For the study, researchers from University of California, San Diego in the US took bacterial samples from patients’ skin, picked out certain species and cultured them in a lab, and then put these bacteria into a lotion.

They found that, for five patients with a skin condition, the bacteria-rich lotion protected them against infections by destroying harmful germs on their skin.

The findings show that “bacteria have a very important role to play in our immune defence,” said Richard Gallo from the University of California, San Diego.

Researchers looked at patients with eczema, a condition which causes itchy, red, inflamed skin, ‘Live Science’ reported.

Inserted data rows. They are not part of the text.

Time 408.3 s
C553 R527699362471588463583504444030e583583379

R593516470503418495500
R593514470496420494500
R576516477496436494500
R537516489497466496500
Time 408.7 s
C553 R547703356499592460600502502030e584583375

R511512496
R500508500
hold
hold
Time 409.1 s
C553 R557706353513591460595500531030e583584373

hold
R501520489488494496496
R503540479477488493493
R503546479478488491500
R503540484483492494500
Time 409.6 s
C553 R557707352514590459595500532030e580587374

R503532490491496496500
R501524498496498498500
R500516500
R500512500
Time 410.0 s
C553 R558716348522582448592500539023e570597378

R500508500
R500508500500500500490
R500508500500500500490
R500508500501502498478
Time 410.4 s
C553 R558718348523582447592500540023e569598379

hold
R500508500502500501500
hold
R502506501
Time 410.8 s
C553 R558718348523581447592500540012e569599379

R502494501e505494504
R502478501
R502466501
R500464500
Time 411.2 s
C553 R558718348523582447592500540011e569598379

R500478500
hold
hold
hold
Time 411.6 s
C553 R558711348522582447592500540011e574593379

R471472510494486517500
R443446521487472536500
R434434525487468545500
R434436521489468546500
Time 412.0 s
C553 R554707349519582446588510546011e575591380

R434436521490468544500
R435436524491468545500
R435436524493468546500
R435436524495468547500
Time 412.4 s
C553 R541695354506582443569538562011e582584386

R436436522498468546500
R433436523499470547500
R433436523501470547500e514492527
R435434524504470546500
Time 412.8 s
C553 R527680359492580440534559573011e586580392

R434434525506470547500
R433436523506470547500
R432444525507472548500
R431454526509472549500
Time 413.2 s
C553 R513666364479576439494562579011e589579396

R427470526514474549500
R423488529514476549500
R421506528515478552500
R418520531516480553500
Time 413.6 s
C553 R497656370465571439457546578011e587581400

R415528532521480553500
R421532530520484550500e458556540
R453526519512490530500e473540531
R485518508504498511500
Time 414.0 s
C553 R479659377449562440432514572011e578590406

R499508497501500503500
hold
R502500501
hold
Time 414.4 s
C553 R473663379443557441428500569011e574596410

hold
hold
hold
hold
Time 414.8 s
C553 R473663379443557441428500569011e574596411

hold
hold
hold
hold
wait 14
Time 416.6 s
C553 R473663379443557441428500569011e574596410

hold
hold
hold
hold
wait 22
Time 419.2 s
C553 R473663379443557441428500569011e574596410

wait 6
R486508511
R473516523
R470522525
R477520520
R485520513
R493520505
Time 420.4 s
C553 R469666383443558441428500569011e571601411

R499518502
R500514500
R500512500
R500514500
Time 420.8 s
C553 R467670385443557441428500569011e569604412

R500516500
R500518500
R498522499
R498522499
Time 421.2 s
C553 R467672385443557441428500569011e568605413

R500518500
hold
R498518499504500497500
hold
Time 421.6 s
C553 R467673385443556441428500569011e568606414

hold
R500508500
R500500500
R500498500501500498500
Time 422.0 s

They found that the patients who had persistent eczema tended to be deficient in the friendly bacteria that kill a type of bacteria called Staphylococcus aureus.

In contrast, people without eczema have an abundance of the helpful bacteria.

The researchers swabbed the patients’ skin, and cultured the few friendly strains of bacteria they could find. They grew more of these bacteria in the lab, and added the microbes to a lotion.

They had the patients apply their own personalised microbe-containing lotion to one arm and regular moisturiser to the other.

After 24 hours, in all five patients, only the arms treated with the microbe-containing lotion showed near total improvement, and in two patients, the staph pathogens were destroyed entirely.

However, researchers are yet to determine whether thepatients were “cured” of the staph pathogen, or would need to keep reapplying the lotion in the future.

The next-stage trial that is underway now is to just use one universal strain and apply it to everyone.

The study was published in the journal Science Translational Medicine.